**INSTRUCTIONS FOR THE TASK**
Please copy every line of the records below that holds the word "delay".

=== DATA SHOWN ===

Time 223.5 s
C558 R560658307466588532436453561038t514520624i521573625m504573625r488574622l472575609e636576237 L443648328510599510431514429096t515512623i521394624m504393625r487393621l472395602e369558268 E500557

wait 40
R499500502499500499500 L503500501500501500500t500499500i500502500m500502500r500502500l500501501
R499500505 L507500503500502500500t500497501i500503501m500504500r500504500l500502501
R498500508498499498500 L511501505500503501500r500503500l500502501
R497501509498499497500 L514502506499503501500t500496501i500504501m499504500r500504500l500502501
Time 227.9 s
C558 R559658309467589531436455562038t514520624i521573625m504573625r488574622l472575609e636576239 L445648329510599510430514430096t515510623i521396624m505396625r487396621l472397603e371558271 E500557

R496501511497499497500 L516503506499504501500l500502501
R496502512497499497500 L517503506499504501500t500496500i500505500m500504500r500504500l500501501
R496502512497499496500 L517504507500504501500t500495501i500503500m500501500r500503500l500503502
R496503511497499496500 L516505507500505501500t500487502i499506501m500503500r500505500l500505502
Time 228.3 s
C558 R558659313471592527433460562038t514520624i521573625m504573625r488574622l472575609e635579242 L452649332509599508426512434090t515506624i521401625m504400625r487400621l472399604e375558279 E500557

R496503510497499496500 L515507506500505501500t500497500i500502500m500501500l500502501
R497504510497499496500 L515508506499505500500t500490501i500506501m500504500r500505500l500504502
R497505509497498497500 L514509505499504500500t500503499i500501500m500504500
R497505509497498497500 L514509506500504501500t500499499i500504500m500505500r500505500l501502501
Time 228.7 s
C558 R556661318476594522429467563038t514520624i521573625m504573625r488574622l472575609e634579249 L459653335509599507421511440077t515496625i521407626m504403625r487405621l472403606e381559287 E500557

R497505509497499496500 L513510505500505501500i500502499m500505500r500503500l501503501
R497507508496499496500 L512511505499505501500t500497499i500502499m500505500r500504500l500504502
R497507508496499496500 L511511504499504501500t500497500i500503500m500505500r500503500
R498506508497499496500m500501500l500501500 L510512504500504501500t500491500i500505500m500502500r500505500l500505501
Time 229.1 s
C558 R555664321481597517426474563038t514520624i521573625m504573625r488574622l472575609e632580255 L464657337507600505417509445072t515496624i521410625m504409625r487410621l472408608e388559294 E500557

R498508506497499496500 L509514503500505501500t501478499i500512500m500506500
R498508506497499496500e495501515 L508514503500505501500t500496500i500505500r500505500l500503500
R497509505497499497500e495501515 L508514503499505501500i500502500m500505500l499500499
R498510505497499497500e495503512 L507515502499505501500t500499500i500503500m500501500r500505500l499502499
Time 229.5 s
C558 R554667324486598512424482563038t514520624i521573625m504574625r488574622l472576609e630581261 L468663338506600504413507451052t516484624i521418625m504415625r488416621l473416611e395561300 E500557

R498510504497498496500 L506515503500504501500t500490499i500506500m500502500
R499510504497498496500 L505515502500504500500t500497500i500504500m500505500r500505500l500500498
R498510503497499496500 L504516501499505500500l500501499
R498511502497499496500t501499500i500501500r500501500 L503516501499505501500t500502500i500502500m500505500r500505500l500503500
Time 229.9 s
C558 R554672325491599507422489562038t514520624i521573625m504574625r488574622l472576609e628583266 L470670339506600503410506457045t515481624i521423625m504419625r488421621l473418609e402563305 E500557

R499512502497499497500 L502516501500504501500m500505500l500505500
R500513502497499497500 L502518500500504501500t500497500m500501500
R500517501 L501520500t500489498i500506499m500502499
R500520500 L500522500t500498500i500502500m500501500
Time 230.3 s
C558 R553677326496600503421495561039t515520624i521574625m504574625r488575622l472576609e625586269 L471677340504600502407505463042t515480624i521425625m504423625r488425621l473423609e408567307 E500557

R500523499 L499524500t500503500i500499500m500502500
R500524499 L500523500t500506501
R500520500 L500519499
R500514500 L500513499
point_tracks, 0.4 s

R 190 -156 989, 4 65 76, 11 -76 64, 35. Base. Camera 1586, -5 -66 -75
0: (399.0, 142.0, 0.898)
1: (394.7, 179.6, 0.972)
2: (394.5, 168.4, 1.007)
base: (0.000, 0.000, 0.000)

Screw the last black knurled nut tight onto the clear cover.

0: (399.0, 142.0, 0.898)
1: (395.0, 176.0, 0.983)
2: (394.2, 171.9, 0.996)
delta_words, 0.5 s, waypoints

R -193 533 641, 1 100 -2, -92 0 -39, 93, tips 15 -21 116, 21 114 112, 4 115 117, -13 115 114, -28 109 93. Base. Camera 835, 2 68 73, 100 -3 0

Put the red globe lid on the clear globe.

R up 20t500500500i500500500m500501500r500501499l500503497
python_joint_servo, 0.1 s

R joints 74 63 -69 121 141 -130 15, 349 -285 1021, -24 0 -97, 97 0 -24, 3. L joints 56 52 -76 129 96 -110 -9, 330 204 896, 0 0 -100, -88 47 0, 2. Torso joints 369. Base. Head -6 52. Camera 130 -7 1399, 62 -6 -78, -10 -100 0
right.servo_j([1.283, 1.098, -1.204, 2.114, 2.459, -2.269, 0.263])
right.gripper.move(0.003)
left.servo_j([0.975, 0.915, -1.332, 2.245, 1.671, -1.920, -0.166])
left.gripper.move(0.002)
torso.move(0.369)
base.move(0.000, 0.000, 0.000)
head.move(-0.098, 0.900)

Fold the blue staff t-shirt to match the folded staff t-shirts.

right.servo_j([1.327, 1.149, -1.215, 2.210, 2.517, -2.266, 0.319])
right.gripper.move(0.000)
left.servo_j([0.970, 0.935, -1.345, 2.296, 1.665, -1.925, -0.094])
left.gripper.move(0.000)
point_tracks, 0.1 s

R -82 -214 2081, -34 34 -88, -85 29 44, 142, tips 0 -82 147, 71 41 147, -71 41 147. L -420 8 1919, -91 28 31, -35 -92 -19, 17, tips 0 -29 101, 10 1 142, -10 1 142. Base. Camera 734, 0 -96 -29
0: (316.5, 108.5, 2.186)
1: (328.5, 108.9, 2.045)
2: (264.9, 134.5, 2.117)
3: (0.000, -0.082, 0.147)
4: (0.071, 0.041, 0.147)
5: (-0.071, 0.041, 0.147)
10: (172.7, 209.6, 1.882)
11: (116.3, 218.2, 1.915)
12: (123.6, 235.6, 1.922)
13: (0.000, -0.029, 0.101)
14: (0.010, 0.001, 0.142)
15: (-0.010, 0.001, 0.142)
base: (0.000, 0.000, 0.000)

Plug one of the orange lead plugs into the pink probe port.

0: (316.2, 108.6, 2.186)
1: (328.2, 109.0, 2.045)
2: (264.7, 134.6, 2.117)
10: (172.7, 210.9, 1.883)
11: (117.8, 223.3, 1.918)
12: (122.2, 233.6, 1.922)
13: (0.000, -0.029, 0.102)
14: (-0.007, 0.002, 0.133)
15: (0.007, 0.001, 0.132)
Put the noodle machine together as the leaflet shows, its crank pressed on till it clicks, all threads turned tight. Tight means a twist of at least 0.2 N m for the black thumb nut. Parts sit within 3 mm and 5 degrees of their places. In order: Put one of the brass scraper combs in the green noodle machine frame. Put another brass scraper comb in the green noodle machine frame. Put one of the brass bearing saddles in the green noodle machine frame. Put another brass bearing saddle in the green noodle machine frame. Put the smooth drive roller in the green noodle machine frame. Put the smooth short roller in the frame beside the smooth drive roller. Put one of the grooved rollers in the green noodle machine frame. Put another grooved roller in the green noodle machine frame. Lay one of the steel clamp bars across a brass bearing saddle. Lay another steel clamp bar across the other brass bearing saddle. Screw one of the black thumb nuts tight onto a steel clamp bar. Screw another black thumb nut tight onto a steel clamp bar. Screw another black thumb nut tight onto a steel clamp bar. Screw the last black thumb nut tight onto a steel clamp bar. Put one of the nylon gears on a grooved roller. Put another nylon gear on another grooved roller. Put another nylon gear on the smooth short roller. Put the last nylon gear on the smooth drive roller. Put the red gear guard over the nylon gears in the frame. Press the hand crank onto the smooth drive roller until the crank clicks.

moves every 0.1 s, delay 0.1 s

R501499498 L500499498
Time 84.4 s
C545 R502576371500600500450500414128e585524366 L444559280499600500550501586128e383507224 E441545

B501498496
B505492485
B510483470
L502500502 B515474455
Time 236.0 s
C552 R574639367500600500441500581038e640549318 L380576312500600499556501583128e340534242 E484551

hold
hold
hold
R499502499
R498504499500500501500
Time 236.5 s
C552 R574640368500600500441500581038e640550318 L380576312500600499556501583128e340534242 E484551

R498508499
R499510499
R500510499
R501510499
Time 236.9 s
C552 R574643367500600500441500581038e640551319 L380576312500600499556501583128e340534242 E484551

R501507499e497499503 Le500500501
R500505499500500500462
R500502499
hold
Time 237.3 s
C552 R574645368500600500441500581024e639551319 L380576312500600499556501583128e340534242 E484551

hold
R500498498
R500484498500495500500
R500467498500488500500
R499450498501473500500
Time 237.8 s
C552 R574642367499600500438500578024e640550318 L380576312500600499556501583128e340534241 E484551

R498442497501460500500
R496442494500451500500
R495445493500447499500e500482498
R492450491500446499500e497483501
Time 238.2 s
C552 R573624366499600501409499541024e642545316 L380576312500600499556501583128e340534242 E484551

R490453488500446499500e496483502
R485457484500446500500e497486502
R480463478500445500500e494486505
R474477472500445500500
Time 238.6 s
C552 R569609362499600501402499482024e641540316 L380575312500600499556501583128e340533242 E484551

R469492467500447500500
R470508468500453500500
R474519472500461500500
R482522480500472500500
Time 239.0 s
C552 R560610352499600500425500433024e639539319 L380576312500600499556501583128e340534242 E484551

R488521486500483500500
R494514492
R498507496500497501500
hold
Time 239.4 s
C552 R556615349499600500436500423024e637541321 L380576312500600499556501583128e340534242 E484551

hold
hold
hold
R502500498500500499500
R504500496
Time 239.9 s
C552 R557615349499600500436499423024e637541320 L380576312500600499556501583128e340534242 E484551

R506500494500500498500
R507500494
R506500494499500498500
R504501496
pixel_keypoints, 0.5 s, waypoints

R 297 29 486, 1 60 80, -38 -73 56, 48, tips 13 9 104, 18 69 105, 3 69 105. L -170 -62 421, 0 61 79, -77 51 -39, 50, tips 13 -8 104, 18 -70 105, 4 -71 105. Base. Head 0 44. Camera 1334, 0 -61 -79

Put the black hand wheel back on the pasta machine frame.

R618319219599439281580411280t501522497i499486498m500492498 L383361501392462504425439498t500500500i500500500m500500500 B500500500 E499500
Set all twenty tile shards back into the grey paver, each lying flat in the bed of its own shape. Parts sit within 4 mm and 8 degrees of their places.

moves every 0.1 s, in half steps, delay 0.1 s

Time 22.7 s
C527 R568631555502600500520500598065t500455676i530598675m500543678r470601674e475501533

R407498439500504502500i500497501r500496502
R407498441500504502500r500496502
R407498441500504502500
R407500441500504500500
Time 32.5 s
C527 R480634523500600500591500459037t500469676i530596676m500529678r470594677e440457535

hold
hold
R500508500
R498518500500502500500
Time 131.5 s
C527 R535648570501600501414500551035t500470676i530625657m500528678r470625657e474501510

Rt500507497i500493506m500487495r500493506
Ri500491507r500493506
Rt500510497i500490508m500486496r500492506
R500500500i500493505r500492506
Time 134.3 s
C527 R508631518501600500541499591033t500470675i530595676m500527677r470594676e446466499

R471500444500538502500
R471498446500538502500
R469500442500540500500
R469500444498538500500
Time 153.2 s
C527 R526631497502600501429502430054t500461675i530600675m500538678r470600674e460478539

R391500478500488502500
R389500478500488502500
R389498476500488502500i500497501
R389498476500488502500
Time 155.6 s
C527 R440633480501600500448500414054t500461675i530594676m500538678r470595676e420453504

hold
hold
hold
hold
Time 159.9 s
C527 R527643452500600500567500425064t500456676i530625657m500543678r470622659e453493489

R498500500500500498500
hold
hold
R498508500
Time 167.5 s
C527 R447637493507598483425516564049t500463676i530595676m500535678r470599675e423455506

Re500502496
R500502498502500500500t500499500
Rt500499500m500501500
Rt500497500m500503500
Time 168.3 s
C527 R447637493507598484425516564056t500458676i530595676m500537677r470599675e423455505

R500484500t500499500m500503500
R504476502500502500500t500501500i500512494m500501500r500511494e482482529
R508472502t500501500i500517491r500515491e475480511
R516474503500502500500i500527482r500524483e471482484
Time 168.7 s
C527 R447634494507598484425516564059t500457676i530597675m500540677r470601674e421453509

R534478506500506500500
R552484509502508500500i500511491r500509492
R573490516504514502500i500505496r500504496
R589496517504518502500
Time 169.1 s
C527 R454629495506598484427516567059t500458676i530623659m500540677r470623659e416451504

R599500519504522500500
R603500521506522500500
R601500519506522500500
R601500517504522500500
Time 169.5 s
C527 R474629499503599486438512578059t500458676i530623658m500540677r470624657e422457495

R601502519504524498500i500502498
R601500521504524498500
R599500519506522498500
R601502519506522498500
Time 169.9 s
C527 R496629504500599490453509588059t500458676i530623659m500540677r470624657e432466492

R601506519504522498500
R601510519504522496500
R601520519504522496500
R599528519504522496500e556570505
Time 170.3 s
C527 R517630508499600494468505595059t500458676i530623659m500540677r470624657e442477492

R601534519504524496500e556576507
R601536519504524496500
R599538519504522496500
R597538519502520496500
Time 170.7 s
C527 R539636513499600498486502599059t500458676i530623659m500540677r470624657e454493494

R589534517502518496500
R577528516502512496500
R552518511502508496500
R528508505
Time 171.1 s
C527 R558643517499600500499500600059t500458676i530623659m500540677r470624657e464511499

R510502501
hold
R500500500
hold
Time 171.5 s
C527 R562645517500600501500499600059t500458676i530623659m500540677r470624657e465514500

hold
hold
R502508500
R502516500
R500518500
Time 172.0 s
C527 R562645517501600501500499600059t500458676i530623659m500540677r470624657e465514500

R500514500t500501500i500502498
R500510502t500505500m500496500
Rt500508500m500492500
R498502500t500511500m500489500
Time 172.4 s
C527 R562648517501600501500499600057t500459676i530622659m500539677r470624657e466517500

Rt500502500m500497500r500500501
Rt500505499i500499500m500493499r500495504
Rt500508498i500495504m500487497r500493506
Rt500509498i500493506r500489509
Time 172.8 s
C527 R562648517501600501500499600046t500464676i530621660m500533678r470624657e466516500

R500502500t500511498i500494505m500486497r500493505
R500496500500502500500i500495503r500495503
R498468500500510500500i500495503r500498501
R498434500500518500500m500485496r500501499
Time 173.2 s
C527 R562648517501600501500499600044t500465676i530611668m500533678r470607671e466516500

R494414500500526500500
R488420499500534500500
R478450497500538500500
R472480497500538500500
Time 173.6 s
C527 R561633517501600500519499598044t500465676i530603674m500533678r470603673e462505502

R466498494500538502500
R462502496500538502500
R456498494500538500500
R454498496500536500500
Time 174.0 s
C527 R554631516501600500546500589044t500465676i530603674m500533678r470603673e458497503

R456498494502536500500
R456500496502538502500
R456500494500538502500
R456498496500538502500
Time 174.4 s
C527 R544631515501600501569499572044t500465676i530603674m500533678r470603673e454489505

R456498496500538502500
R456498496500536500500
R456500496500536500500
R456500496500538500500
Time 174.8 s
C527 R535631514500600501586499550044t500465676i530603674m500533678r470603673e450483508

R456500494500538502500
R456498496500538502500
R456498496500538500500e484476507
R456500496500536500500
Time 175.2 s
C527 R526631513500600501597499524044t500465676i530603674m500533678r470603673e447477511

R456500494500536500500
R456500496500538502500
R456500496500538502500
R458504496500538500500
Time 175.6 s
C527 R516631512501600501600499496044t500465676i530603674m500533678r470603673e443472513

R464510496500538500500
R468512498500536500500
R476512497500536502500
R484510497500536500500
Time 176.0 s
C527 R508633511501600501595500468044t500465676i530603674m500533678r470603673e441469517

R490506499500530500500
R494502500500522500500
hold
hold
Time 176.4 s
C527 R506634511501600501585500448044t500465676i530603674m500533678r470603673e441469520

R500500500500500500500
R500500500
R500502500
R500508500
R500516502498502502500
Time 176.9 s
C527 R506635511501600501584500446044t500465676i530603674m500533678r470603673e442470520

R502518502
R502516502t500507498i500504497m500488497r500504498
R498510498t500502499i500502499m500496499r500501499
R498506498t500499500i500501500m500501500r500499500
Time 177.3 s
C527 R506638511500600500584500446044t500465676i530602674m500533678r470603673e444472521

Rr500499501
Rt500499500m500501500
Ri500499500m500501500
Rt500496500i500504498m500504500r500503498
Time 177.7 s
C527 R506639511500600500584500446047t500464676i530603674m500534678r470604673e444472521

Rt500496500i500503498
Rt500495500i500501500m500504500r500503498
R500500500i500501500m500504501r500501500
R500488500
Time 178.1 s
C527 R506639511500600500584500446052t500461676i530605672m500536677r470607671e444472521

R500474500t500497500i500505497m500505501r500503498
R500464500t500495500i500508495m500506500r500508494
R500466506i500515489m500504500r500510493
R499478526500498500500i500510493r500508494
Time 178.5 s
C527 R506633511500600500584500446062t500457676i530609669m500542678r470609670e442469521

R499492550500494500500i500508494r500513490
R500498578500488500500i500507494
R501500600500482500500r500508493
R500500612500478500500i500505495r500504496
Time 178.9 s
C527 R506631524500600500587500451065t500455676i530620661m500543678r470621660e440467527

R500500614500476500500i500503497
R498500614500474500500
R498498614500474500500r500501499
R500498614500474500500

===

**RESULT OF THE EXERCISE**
moves every 0.1 s, delay 0.1 s
moves every 0.1 s, in half steps, delay 0.1 s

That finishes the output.